Les députés nationaux Venance Eyanga Mboyo et Patrick Namazihana Bachoke ont déposé, le vendredi 12 juin 2026, au bureau de l’Assemblée nationale, une proposition de loi visant à encadrer l’identification des personnes physiques en République démocratique du Congo.
À travers cette initiative, les deux élus entendent répondre à une problématique de longue date liée à l’absence d’un système national d’identification efficace.
Selon l’exposé des motifs, cette situation prive l’État d’informations démographiques fiables et actualisées, avec des répercussions sur la gouvernance, la sécurité, la planification du développement ainsi que l’organisation des scrutins.
Les auteurs du texte estiment qu’en l’absence d’un mécanisme centralisé d’identification, les pouvoirs publics peinent à disposer de données précises sur la population, sa répartition sur le territoire et son statut administratif. Cette lacune complique notamment la mise en œuvre des politiques publiques et le suivi des mouvements migratoires.
La proposition de loi intervient également dans un contexte marqué par des défis sécuritaires persistants. Pour les initiateurs, un système d’identification moderne permettrait de mieux distinguer les citoyens congolais des ressortissants étrangers, tout en renforçant le contrôle administratif et le suivi de l’état civil.

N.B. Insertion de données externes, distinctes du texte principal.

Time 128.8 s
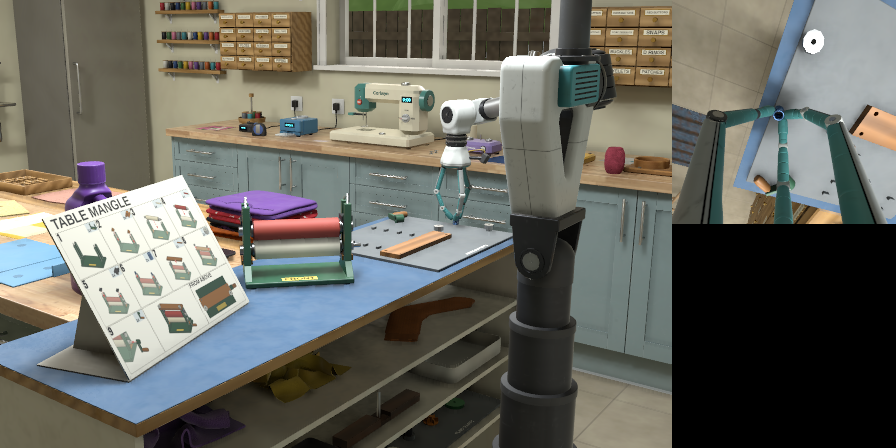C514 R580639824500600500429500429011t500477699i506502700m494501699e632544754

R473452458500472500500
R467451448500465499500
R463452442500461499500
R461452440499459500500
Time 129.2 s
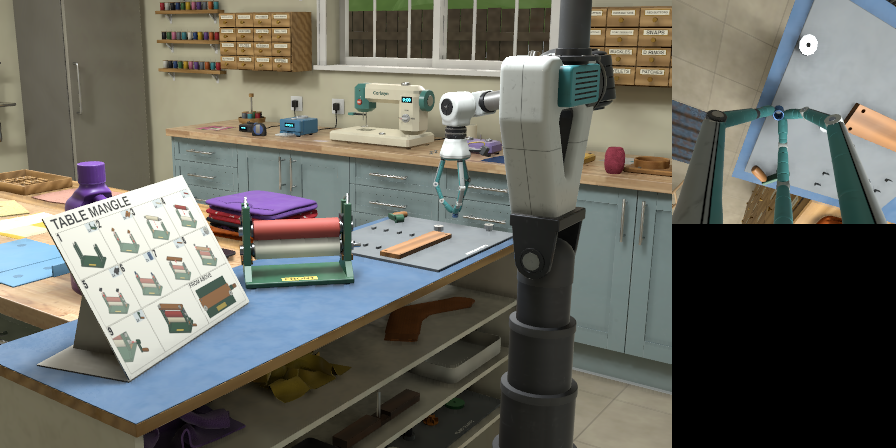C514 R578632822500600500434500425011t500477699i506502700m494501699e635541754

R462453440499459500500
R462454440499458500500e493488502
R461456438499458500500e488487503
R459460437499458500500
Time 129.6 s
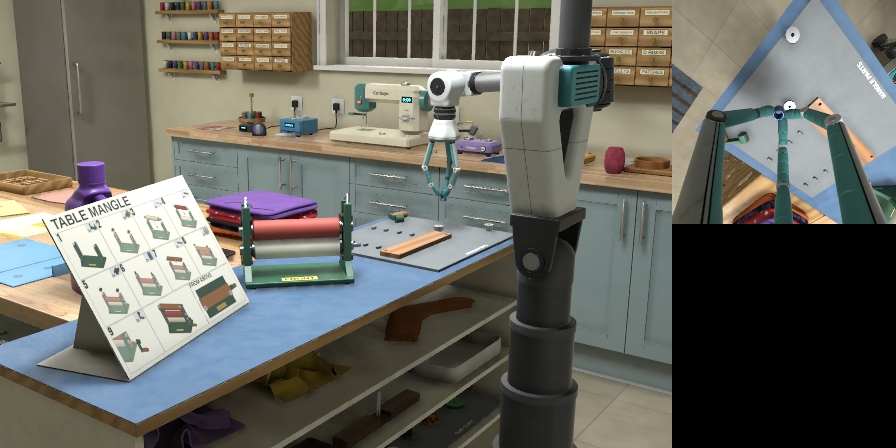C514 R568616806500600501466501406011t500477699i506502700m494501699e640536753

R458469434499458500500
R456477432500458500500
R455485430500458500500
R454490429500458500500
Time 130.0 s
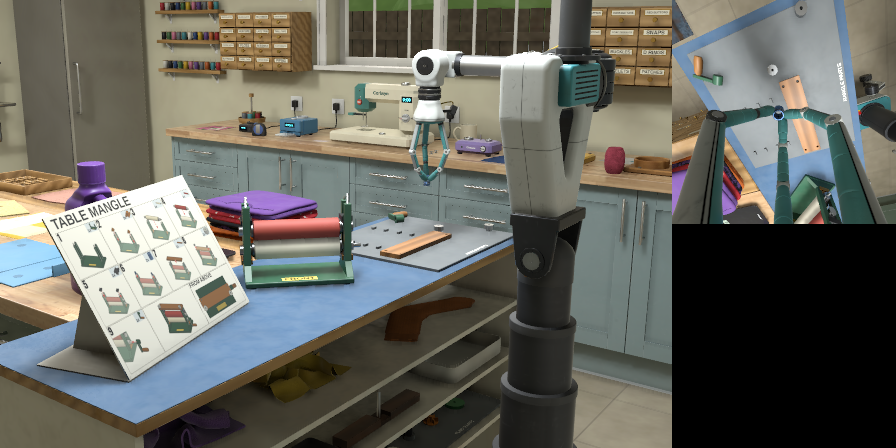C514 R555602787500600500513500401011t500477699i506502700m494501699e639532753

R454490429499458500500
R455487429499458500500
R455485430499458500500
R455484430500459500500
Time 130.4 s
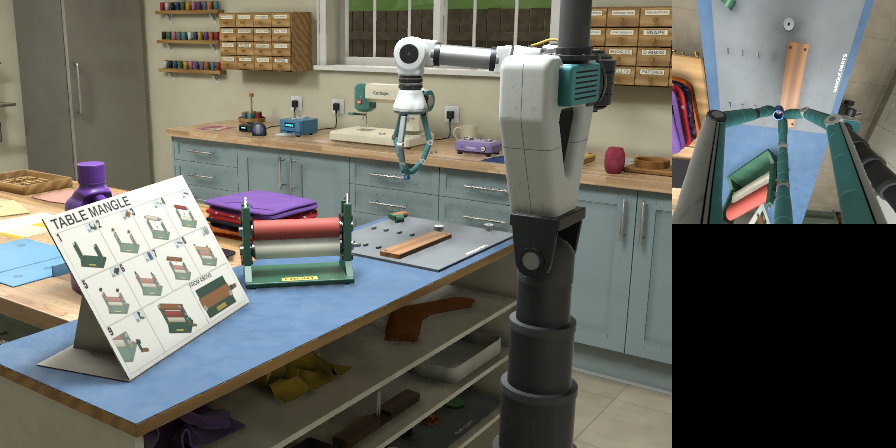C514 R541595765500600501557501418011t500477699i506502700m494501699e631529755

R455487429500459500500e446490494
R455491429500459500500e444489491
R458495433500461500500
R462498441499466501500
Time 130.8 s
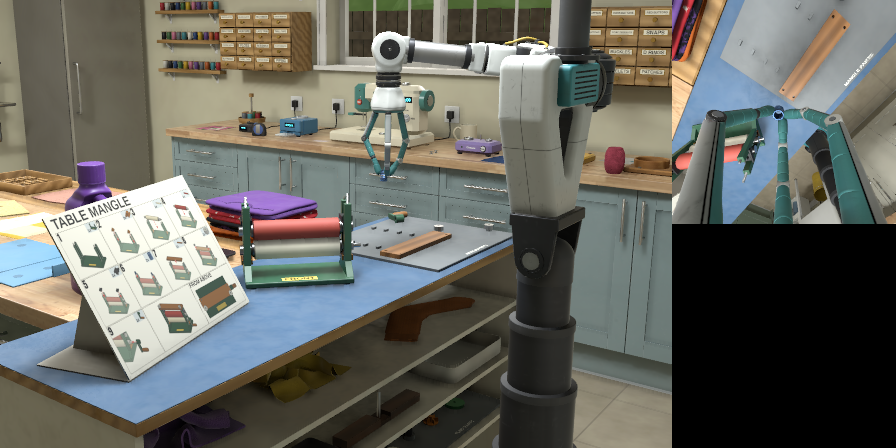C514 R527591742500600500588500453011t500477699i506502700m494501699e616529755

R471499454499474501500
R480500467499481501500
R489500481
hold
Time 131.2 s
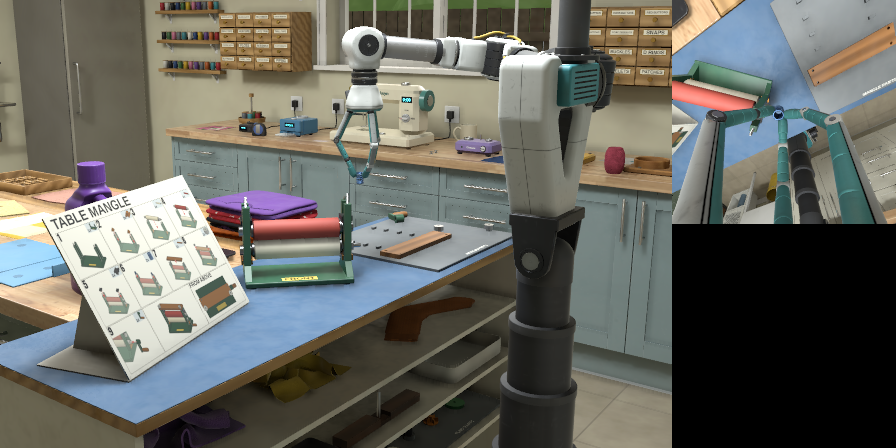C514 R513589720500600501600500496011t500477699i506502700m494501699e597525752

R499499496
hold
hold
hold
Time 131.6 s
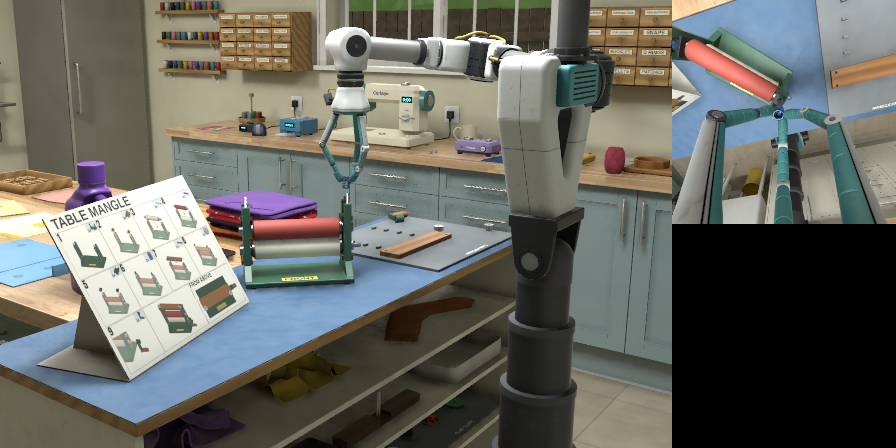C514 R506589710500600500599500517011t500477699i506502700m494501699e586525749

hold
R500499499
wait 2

Les deux députés soulignent par ailleurs que les insuffisances du dispositif actuel ont souvent alimenté les controverses entourant les opérations d’enrôlement des électeurs. Faute d’un fichier général de la population régulièrement mis à jour, les processus électoraux ont nécessité des opérations spécifiques, coûteuses et parfois contestées par les acteurs politiques.
Le texte s’inscrit dans la dynamique des réformes déjà engagées par les pouvoirs publics, notamment à travers la mise en place du fichier général de la population et l’instauration de la carte nationale d’identité. Il prévoit l’établissement d’un cadre juridique unique définissant les règles de collecte, de traitement, de conservation et de protection des données d’identification.
Parmi les innovations proposées figure l’interconnexion des bases de données de plusieurs secteurs, notamment l’état civil, la santé et les services migratoires, afin de permettre à l’État de disposer d’informations fiables tout en garantissant la protection des données personnelles.
À terme, Venance Eyanga et Patrick Namazihana ambitionnent de doter la RDC d’un système moderne d’identification, considéré comme un levier essentiel pour renforcer la sécurité, améliorer la crédibilité des processus électoraux et soutenir les politiques de développement.
Le texte devra désormais suivre son parcours parlementaire avant son examen par les commissions compétentes de l’Assemblée nationale.